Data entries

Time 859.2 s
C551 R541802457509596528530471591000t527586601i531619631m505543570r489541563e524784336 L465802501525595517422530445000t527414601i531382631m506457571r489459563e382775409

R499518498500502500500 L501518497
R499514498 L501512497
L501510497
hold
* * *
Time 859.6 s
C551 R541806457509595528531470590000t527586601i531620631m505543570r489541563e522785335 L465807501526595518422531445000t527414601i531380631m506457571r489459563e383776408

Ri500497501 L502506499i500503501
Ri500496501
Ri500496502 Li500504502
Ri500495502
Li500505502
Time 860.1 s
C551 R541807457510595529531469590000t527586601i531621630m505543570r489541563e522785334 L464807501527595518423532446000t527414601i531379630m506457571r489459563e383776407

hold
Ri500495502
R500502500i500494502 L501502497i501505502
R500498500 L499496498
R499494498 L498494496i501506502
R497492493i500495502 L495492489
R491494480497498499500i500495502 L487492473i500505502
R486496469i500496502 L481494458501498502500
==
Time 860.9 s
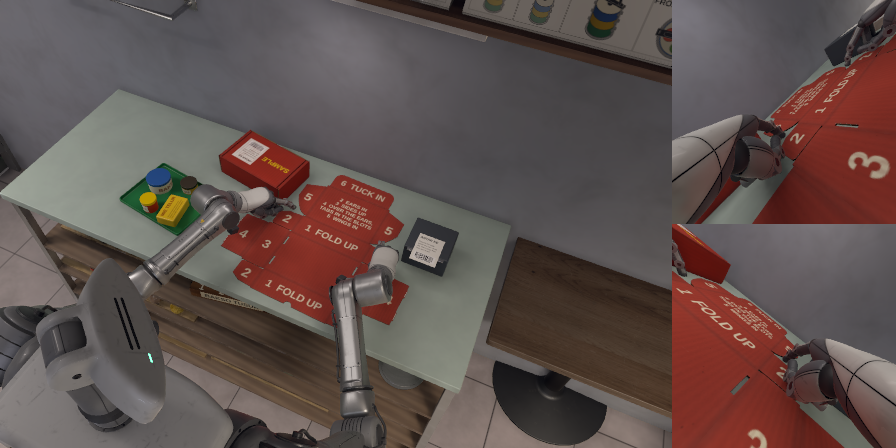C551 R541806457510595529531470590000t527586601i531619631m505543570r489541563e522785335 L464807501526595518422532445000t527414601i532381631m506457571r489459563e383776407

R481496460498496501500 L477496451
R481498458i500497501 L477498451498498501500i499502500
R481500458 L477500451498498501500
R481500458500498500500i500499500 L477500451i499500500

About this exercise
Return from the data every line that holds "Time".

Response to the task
Time 859.2 s
Time 859.6 s
Time 860.1 s
Time 860.9 s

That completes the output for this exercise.